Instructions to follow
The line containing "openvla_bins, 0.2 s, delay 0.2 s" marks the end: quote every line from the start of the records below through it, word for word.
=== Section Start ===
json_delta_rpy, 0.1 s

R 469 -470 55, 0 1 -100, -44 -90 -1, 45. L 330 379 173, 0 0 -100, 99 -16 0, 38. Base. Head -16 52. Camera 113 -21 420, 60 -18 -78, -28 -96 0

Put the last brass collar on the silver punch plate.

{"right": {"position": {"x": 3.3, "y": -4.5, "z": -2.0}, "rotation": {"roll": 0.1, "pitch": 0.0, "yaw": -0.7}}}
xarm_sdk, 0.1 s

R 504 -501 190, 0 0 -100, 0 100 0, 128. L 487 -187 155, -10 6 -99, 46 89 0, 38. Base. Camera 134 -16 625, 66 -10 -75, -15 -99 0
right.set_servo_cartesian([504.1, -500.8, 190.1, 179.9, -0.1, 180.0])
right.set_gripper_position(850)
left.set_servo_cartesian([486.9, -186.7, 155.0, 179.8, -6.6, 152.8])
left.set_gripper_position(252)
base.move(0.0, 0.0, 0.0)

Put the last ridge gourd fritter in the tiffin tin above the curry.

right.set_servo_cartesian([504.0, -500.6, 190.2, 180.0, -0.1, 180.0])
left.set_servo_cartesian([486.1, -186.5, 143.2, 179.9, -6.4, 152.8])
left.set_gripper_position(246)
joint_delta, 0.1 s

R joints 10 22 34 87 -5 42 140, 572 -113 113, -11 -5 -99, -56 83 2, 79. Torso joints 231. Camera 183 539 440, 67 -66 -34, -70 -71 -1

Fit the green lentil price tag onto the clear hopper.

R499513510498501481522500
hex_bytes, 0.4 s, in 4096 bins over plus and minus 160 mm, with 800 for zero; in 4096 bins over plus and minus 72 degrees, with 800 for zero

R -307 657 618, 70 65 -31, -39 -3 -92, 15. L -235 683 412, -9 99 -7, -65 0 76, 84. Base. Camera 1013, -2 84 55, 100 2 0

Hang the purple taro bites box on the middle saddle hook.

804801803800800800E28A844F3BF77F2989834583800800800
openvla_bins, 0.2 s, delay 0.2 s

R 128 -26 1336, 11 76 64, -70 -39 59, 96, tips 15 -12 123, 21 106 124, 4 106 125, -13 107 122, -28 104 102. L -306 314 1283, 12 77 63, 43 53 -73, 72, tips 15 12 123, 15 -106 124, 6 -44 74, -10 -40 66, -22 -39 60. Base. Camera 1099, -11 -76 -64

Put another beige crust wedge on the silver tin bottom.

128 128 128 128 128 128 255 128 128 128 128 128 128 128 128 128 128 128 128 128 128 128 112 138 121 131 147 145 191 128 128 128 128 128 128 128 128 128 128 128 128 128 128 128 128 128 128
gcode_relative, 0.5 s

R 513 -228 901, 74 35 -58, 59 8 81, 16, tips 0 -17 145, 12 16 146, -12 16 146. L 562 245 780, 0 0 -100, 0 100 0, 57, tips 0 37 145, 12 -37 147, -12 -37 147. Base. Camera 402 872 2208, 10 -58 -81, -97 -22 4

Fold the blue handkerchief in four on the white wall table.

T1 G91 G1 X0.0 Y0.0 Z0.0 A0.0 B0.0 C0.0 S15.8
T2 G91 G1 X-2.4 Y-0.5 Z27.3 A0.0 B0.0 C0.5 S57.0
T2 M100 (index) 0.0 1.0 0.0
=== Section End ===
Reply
json_delta_rpy, 0.1 s

R 469 -470 55, 0 1 -100, -44 -90 -1, 45. L 330 379 173, 0 0 -100, 99 -16 0, 38. Base. Head -16 52. Camera 113 -21 420, 60 -18 -78, -28 -96 0

Put the last brass collar on the silver punch plate.

{"right": {"position": {"x": 3.3, "y": -4.5, "z": -2.0}, "rotation": {"roll": 0.1, "pitch": 0.0, "yaw": -0.7}}}
xarm_sdk, 0.1 s

R 504 -501 190, 0 0 -100, 0 100 0, 128. L 487 -187 155, -10 6 -99, 46 89 0, 38. Base. Camera 134 -16 625, 66 -10 -75, -15 -99 0
right.set_servo_cartesian([504.1, -500.8, 190.1, 179.9, -0.1, 180.0])
right.set_gripper_position(850)
left.set_servo_cartesian([486.9, -186.7, 155.0, 179.8, -6.6, 152.8])
left.set_gripper_position(252)
base.move(0.0, 0.0, 0.0)

Put the last ridge gourd fritter in the tiffin tin above the curry.

right.set_servo_cartesian([504.0, -500.6, 190.2, 180.0, -0.1, 180.0])
left.set_servo_cartesian([486.1, -186.5, 143.2, 179.9, -6.4, 152.8])
left.set_gripper_position(246)
joint_delta, 0.1 s

R joints 10 22 34 87 -5 42 140, 572 -113 113, -11 -5 -99, -56 83 2, 79. Torso joints 231. Camera 183 539 440, 67 -66 -34, -70 -71 -1

Fit the green lentil price tag onto the clear hopper.

R499513510498501481522500
hex_bytes, 0.4 s, in 4096 bins over plus and minus 160 mm, with 800 for zero; in 4096 bins over plus and minus 72 degrees, with 800 for zero

R -307 657 618, 70 65 -31, -39 -3 -92, 15. L -235 683 412, -9 99 -7, -65 0 76, 84. Base. Camera 1013, -2 84 55, 100 2 0

Hang the purple taro bites box on the middle saddle hook.

804801803800800800E28A844F3BF77F2989834583800800800
openvla_bins, 0.2 s, delay 0.2 s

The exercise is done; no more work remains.